Black Knight Financial Service's current Mortgage Monitor Report takes an in-depth look at home affordability and foreclosure metrics, both based on January 2015 data.  The company says that foreclosure starts, both first time and repeat, reached 12 month highs during the month while home affordability, despite two years of price increases, remains better than before the housing bubble.

The Monitor reports that continued low interest rates have helped to offset price increases and that nationally the mortgage-to-income ratio stands at 21 percent.  In the 2000-2002 period, before prices began to skyrocket, the average ratio was 26 percent.  Still, the current ratio is up from October 2012 when it bottomed out at 17.6 percent.  The ratio peaked in July 2006 at 34.7 percent.

The high mortgage-to-income ratio during the bubble years correlates, Black Knight points out, to a similar rise during that period with the use of interest only and negative amortization loans.  The use/availability of those products were rare in the pre-bubble years and are virtually negligible today.





There are, of course, varying levels of affordability across the country.  Washington, DC; Hawaii and California are the least affordable locations while Indiana, Michigan, and Iowa have the most homes that are affordable to households earning a median monthly income. 

In Washington the current payment-to-income ratio is 40 percent, nearly twice the national average but well below the 62 percent the District reached at the peak.  In Hawaii the ratio is just over 35 percent and it is 32.5 percent in California.  In contrast the ratios in Indiana, Michigan and Iowa are 12.6, 13.3, and 13.5 respectively.



In Washington, DC; Hawaii, and Alaska (currently at 21.1 percent) the ratios are already higher than in the pre-bubble years and California is nearing that point.  The recovery has been far less in Illinois and Mississippi where ratios are more than 10 percent below those 2000-2002 averages.



Black Knight said that a one percent increase in interest rates would push California and an additional seven states (Maryland, Delaware, New York, Montana, North Dakota, and Wyoming) above pre-bubble levels.  At the national level, home prices could rise another 25 percent, or interest rates could jump almost two percent, before the affordability ratio would reach pre-bubble levels.

Interest rates aside, however, Black Knight points out that affordability ratios are more favorable in those states where income has kept pace with home price increases.  For example, in Illinois the payment to income level is 11 percent below 2000-2002 levels.  There median household income has increased by 27 percent since that period while home prices are up 11 percent.  On the other hand, income in Washington, DC has risen 50 percent while home prices are up 141 percent and the 26 percent increase in median income in Hawaii does not offset the 125 percent increase in home prices.  

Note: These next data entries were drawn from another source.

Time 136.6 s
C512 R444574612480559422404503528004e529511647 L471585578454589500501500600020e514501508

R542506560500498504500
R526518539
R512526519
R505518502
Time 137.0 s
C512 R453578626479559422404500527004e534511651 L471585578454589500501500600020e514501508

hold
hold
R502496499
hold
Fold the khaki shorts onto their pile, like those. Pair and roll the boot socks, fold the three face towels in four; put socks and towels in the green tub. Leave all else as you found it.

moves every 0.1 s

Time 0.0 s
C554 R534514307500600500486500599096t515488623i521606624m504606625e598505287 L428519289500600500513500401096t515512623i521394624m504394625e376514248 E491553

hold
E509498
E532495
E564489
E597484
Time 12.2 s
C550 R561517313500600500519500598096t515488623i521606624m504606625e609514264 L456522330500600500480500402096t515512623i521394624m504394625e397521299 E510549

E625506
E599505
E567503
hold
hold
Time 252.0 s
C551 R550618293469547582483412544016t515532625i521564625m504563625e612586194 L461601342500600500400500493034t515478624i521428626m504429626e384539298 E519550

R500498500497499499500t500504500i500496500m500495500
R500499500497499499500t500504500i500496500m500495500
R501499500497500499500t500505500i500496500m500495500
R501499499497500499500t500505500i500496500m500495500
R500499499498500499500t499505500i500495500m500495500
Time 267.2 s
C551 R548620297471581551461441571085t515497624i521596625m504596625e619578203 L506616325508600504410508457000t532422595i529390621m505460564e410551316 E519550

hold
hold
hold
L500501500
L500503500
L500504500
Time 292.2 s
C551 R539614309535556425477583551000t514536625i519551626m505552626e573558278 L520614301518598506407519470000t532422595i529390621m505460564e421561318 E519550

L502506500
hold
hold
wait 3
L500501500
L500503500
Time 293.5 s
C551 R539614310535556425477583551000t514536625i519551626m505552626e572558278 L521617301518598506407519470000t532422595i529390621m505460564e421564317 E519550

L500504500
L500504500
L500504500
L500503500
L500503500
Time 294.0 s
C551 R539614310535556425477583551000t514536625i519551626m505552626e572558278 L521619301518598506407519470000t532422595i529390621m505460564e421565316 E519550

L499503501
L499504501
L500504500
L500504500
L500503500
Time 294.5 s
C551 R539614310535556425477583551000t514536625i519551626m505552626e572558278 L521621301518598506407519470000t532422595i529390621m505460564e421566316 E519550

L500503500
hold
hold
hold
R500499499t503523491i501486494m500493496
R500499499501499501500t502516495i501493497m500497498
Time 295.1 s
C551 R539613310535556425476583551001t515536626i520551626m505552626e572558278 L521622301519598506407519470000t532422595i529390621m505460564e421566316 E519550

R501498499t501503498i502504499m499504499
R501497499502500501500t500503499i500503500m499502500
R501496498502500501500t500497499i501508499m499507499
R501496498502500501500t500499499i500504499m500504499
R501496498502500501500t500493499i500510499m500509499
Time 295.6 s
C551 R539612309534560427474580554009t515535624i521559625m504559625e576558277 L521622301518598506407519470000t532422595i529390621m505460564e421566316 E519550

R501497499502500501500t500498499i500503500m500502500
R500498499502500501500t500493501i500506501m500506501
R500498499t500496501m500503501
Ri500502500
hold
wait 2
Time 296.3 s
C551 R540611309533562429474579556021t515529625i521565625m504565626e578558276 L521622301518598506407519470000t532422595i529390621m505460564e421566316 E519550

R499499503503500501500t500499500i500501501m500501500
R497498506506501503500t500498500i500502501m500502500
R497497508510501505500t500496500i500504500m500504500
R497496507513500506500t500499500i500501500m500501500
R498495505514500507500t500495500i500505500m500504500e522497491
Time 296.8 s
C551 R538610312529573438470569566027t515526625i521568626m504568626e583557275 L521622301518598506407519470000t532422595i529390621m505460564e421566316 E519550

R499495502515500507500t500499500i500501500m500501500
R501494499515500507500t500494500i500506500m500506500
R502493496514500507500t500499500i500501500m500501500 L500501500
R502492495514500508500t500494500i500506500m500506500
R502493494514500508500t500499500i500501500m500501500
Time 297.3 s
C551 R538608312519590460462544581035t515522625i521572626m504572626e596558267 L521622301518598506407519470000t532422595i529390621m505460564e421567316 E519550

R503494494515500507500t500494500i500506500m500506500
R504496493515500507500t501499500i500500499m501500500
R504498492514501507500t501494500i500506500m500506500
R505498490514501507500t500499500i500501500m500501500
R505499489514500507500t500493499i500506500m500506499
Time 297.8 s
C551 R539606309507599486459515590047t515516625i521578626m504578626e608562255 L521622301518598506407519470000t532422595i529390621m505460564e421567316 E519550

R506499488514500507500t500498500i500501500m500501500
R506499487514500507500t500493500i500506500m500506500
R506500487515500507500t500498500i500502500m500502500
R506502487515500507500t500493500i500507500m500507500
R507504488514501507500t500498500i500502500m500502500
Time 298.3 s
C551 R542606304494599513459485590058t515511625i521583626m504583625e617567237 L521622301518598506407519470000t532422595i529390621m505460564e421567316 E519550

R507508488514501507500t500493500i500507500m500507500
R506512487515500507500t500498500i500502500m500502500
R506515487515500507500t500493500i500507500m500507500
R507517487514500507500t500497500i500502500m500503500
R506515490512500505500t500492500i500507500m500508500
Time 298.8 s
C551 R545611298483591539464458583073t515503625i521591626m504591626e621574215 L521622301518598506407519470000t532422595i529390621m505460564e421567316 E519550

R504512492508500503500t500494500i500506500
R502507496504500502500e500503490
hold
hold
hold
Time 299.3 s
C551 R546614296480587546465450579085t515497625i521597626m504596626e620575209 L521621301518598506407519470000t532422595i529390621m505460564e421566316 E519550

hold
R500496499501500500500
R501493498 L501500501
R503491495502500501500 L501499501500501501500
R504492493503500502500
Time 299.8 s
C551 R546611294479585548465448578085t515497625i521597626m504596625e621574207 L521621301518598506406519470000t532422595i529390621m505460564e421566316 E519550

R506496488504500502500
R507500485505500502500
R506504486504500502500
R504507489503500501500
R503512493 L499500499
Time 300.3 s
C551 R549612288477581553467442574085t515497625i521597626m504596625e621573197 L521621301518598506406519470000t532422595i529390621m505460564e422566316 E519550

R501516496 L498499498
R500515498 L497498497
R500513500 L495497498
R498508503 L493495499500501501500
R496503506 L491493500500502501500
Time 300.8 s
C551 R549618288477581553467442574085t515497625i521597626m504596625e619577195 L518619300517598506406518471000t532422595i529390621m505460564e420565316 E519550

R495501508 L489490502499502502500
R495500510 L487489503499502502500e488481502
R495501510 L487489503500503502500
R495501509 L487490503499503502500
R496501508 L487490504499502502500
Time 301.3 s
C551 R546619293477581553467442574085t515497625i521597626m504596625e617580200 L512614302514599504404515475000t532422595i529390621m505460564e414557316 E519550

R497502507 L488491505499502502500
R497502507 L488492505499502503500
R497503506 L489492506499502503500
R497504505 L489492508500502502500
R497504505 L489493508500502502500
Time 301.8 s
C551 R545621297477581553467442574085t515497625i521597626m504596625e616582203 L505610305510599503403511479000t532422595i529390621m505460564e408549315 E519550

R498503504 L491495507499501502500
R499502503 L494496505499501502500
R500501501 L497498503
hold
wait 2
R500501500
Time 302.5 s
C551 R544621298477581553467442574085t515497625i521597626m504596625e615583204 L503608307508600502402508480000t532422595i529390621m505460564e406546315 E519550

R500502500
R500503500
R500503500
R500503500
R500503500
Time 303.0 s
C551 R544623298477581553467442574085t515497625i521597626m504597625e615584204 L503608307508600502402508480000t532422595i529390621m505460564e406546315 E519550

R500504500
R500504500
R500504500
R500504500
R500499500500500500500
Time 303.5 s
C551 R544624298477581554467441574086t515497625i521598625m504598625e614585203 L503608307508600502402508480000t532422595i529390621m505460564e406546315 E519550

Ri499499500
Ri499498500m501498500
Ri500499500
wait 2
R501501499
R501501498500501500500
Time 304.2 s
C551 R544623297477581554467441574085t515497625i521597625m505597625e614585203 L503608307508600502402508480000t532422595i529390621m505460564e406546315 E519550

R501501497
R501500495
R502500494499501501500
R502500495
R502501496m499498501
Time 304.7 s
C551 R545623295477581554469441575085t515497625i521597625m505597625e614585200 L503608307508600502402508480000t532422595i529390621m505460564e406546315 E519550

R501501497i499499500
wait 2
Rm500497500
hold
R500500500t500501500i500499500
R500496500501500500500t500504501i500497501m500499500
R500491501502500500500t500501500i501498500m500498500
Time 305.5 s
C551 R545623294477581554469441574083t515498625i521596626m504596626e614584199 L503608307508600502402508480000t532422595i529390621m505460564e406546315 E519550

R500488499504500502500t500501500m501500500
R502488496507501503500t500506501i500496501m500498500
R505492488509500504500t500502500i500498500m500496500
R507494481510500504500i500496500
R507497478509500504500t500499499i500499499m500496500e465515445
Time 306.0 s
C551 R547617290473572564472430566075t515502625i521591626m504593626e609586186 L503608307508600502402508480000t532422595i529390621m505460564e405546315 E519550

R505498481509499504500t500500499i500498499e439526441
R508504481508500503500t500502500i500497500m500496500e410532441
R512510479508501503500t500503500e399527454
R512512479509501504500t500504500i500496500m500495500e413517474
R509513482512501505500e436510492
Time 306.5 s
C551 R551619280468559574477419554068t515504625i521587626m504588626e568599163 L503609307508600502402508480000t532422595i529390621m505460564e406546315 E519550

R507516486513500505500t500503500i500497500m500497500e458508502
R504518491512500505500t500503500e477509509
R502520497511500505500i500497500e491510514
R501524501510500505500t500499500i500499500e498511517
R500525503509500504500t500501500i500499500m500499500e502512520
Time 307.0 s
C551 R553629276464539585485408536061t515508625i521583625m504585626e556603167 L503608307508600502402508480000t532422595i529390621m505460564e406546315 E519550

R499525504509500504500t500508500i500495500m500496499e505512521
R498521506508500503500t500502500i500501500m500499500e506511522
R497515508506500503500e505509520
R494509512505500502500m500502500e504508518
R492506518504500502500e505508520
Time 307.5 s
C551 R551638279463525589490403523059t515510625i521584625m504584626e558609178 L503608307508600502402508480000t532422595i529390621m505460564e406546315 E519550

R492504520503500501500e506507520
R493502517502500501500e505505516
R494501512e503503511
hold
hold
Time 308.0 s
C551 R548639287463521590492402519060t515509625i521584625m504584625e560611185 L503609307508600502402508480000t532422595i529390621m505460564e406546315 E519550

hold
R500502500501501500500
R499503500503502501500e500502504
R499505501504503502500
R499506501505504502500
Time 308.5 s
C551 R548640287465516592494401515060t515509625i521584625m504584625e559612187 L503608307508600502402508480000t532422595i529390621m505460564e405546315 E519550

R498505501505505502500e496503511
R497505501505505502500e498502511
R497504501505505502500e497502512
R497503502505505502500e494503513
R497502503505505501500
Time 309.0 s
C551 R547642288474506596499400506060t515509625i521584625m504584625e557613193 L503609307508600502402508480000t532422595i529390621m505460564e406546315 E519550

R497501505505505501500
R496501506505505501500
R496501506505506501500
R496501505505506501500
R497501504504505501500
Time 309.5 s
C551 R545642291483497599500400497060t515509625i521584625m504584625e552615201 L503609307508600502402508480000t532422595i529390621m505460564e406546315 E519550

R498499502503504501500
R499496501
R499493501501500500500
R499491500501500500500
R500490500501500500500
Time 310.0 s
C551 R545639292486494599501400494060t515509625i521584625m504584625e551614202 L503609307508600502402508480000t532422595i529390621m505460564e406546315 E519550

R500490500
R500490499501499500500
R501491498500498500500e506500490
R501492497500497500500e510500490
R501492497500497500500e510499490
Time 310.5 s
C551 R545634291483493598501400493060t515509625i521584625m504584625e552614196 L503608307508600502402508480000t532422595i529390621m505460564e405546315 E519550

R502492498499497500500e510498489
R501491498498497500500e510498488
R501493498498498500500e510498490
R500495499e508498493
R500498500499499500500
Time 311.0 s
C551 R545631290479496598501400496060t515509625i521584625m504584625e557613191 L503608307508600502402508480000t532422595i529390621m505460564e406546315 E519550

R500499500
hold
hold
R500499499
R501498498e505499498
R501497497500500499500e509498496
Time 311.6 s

In its closer examination of January foreclosure data Black Knight said there was clear separation in the levels of increase by first time and repeat foreclosure starts in reaching their 12-month highs.  There was also a continuation of the differences seen across multiple foreclosure indicators between judicial and non-judicial states.



Trey Barnes, Black Knight's senior vice president of Loan Data Products said, "Repeat foreclosure starts made up 51 percent of all foreclosure starts and increased 11 percent from December. In contrast, first-time foreclosure starts were up just a fraction of a percent from the month prior. Similarly, Black Knight found that January foreclosure starts jumped about 10 percent from December in judicial states as compared to just a 1.7 percent increase in non-judicial states. Judicial states are also seeing higher levels of both new problem loans and serious delinquencies (loans 90 or more days delinquent, but not yet in foreclosure) than non-judicial states, although volumes are down overall in both categories."

Foreclosure sales or completed foreclosures however have been dropping more rapidly than the inventory of seriously delinquent loans in both judicial and non-judicial jurisdictions leading to increases in foreclosure pipeline ratios.  These ratios, representing the backlog in months of foreclosure and 90-day delinquency inventory based on foreclosure sales rates, have been increasing across the board.  Barnes said the pipeline now stands at 58 months in judicial states, up from 47 months in 2013 but "a far cry from its high of 118 months a couple of years before that."  The non-judicial pipeline has risen to 53 months, close to an all-time high, in recent months.  "Throughout the housing crisis," he said, "non-judicial pipeline ratios were significantly lower than those in judicial states."



Black Knight said that January data also showed the impact of anti-dual-tracking legislation which prohibits the simultaneous pursuit of loan modifications and foreclosures.  After this legislation went into effect the average months of delinquency for first-time foreclosure starts shot up from 6.5 months to 14.6 months and last year there were virtually no starts on loans less than 120 days delinquent.



The company noted that, as servicers have adapted to the new requirements, the effect on foreclosure start timelines has become less pronounced. As of January 2015, first-time foreclosure starts were occurring at an average of 9.1 months delinquent.